Implement encryption at the most optimal point for performance and cost. Application encryption is better optimised, needs less infrastructure and is easier for the user to verify than network encryption. This is particularly true for bandwidth-intensive peer-to-peer communications such as voice and video. Application encryption could also be extended to protect communications with individual citizens on public networks if needed.

Protect your networks

Have the skills and tools to know what your networks are doing, so that you can spot when activity on the network changes without a reasonable explanation. Check:

  • how each of the networks you use protects itself
  • what threats are addressed
  • how your networks defend against them

When connecting to a network, implement controls in your own environment to protect the networks you use. Apply any controls that are required by your network providers. Connections to PSN should be PSN compliant.

Layer your security

Ensure that you:

  • don’t rely on any single component to protect your data
  • use security tools as well as native functionality
  • consider where logging and alerting can offer a more effective (or complementary) mitigation over rigid or inhibitive controls

Principle 3: Design for interworking and flexibility

Use open standards

Data networks carry a wide variety of network traffic. When choosing services, ensure that they use published standards. There are a number of proprietary standards and approaches in the network layer and unless you have a specific specialist requirement an industry standard should be used.

Maximise use of commoditised services

You should:

  • make it easy to change to meet your changing needs
  • buy what you need, when you need it
  • choose networks separately from other services, using providers’ standard commercial terms and conditions
  • minimise your own WAN estate - share infrastructure where you can

Consolidate use of data networks and migrate to IP based technologies

Almost all current technologies rely on data networking. Where possible, all services should be reachable from different networks and so use the same network services, as opposed to specific networks for specific purposes. This significantly reduces costs and makes it much easier to share services with others.

Where non IP-based technologies such as PBX telephony services are used, migrate to a more modern alternative based on IP networking as soon as is practical.
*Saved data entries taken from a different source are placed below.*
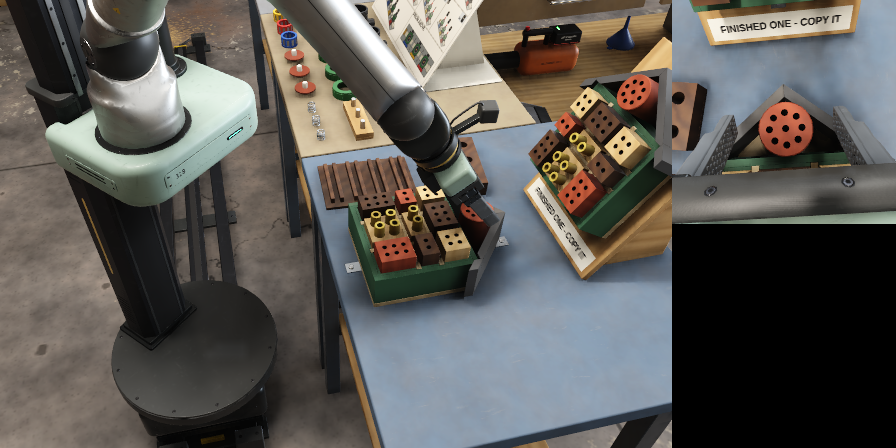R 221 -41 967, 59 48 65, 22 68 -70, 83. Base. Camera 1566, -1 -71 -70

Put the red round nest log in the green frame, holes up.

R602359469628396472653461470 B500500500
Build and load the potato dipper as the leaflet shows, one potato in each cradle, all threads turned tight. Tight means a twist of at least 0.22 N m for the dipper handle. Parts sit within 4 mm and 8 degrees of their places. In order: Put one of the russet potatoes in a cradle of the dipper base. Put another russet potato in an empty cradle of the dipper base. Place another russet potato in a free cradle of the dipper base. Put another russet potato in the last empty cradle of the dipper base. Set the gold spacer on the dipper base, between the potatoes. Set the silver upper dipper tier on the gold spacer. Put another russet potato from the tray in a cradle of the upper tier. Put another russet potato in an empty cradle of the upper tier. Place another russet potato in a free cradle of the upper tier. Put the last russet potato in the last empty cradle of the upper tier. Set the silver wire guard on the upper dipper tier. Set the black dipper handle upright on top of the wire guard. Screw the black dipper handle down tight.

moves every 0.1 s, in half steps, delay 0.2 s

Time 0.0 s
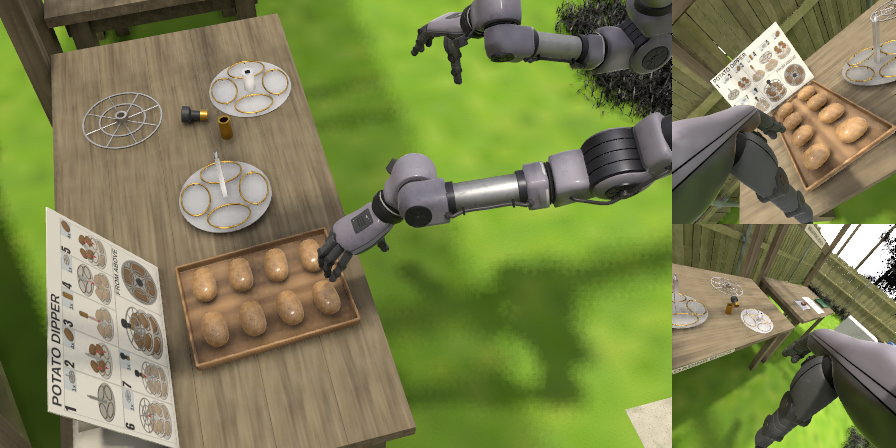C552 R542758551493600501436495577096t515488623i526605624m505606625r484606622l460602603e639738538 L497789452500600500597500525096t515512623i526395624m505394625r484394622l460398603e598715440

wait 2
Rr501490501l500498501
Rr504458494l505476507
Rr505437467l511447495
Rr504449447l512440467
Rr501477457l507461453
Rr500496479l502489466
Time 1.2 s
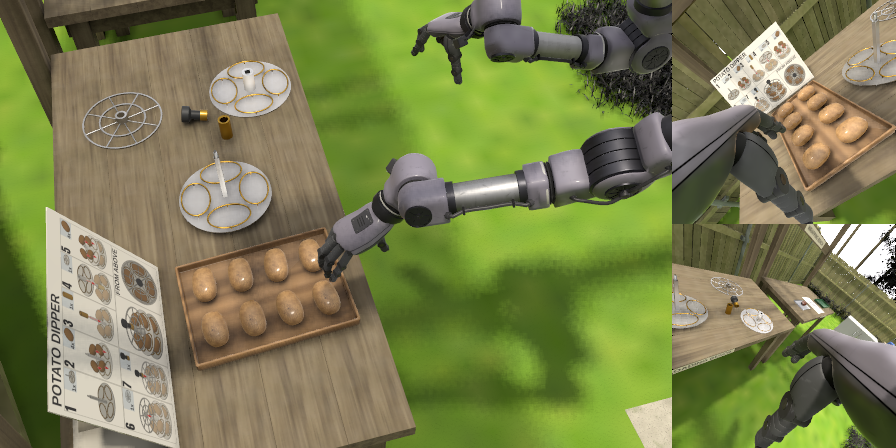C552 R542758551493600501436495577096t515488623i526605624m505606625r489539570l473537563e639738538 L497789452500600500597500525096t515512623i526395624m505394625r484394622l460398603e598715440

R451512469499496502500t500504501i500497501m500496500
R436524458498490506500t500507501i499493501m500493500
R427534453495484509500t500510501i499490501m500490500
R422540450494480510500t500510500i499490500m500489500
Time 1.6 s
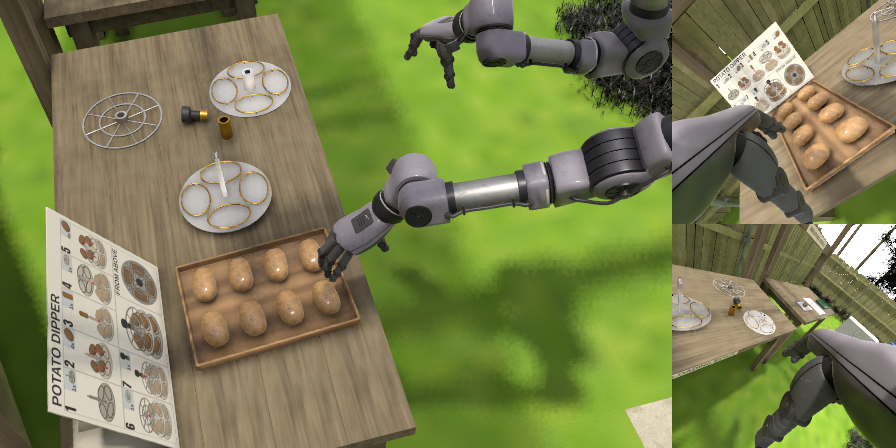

Designing for resilience aside, you should avoid solutions that force your organisation to maintain direct connections to more than one network.

Publish DNS names

Publish DNS records as widely as possible. This enables the widest range of people find a service and avoids restrictions based on knowledge of its name. Avoid restricting access to DNS records as a security mechanism. Knowledge of a service’s domain name or IP address is not the same as being able to access the service.

Remove technical barriers to cross-government access

There is increasing demand for access from across government to physical assets (for example environmental monitoring equipment) originally deployed by individual government organisations. While access control should be enforced, work to eliminate any unnecessary technical constraints that hinder the sharing of such assets. You should:

  • consider the wider access of devices that you own by other government organisations
  • use IPv6 in specifications and deployments where possible
  • restrict the use of NAT as a security tool and instead use alternative access control mechanisms where at all possible

Tools such as NAT have been used historically due to a limit of address spaces and to enable private IP networks to be created. While this is common practice, it significantly increases complexity when connecting services together.

Join up to provide resilience

Consider how working with other government departments could consolidate networks and enhance resilience. If another department building is nearby, consider how you could work together, either to remove the need for circuits or to provide resilience.